Malgré cela, je pense qu'il sera difficile pour le futur président de la SEC de inverser la tendance globale de l'industrie des cryptomonnaies. L'industrie progresse à grands pas, et les activités financières migrent vers la chaîne. Le ETF le plus rentable de BlackRock est le Bitcoin ETF ; des géants comme Nasdaq et JPMorgan accélèrent massivement la tokenisation des actifs ; Visa, Mastercard, Stripe et Coinbase collaborent pour lancer une plateforme de stablecoins ; Robinhood a déjà lancé sa propre blockchain, connectée à des applications DeFi comme Uniswap et Morpho.
Dans le même temps, les entreprises de cryptomonnaies intègrent le système bancaire fédéral américain, et l’Office du contrôleur de la monnaie (OCC) a déjà délivré des licences de confiance à Circle, Ripple, Paxos et un nombre croissant d’entreprises. Dans le monde entier, des régions comme l’Union européenne, le Japon et même la Russie s’efforcent d’adopter des lois favorables à l’industrie des cryptomonnaies.
La boîte de Pandore est ouverte, elle ne peut plus être refermée
Si la loi CLARITY échoue et que la SEC impose des règles de régulation, l'industrie des cryptomonnaies dispose encore d'au moins deux ans et demi pour se développer — jusqu'à ce qu'un nouveau gouvernement puisse nommer un nouveau président de la SEC. À ce moment-là, quel que soit le président de la SEC, il ne pourra plus refermer la « boîte de Pandore » déjà ouverte.

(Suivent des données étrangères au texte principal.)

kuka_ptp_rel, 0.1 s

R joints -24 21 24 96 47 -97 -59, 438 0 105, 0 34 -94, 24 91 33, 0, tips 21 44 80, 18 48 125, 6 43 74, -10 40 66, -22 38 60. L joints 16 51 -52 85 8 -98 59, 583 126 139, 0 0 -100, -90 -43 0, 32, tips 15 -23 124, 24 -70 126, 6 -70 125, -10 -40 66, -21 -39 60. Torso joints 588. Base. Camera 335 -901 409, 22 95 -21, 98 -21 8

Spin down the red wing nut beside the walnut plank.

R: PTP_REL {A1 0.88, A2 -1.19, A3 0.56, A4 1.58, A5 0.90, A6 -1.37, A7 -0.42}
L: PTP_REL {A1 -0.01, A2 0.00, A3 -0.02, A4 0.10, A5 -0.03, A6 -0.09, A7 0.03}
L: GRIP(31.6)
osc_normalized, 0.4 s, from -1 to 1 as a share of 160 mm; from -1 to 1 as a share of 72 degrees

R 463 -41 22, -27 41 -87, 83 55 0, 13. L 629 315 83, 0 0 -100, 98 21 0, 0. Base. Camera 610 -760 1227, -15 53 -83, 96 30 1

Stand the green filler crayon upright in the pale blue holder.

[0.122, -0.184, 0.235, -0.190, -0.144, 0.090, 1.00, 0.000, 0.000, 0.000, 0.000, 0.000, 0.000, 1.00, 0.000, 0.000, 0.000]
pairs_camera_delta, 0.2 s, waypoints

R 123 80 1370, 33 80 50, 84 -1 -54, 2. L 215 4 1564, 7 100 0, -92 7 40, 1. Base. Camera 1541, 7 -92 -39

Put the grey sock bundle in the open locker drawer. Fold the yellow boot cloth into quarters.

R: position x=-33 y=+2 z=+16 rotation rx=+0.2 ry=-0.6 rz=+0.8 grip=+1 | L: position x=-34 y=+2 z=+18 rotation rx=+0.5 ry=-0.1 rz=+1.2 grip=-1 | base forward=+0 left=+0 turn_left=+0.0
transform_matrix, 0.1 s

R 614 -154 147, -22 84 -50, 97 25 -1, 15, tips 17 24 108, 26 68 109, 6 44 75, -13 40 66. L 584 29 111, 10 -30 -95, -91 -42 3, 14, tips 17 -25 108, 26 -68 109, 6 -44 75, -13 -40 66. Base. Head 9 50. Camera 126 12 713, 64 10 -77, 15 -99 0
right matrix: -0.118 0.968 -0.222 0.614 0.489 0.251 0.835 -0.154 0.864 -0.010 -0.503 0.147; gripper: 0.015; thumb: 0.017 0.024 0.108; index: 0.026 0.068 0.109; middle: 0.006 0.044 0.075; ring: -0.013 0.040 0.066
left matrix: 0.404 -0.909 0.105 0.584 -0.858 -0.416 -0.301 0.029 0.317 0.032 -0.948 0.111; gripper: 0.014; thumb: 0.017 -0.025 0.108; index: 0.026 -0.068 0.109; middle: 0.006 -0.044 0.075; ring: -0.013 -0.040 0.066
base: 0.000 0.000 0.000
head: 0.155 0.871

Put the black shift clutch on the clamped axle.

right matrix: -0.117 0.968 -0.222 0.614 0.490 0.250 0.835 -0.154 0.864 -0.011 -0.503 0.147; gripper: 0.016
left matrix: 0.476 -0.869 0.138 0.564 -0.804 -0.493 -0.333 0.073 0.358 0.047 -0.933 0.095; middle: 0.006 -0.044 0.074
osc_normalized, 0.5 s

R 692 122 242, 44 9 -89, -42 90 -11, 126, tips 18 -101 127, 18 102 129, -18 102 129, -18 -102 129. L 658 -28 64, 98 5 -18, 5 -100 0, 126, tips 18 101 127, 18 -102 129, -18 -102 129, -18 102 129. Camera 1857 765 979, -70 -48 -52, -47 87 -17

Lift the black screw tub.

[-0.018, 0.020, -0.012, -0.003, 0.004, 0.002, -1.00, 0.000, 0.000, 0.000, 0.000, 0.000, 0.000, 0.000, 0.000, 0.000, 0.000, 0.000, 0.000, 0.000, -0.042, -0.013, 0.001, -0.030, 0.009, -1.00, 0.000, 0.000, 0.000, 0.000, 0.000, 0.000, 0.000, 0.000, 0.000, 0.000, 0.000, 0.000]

La réalité est que Washington réagit toujours avec retard face aux grandes transformations technologiques, et les conséquences finales sont souvent moins graves que ce que l'on imaginait. En 1994, la Chambre des représentants a adopté à une large majorité — 423 voix pour, 4 contre — une vaste réforme des télécommunications, mais le projet de loi a été bloqué au Sénat sans jamais faire l'objet d'un vote plénière. Cela ne vous semble-t-il pas familier ? Mais Internet n'a pas attendu. Au cours des deux années suivantes, le navigateur Netscape a été lancé et a fait son entrée en bourse, Amazon et eBay ont été fondés, et le nombre de sites web a connu une croissance exponentielle. Le Congrès a fini par rattraper son retard : en 1996, la loi sur les télécommunications a été adoptée au Sénat par une écrasante majorité de 91 voix contre 5, posant les bases de la croissance du secteur pendant les décennies suivantes. En regardant en arrière, ce retard politique de deux ans n'a pas véritablement ralenti le développement du secteur.
L'efficacité de la gouvernance à Washington laisse à désirer. Il est absurde, à mes yeux, qu'on ne parvienne pas à adopter une loi qui protège les investisseurs tout en stimulant l'innovation. Mais cela ne peut pas servir à juger si les actifs cryptographiques méritent de faire partie de l'infrastructure financière mondiale. Le fait que la cryptographie soit devenue un maillon du système financier est déjà une réalité établie. Aujourd'hui, le secteur cryptographique a accumulé suffisamment d'élan pour redéfinir, au cours des prochaines décennies, l'ensemble du système financier, quel que soit le résultat du Congrès dans les jours à venir.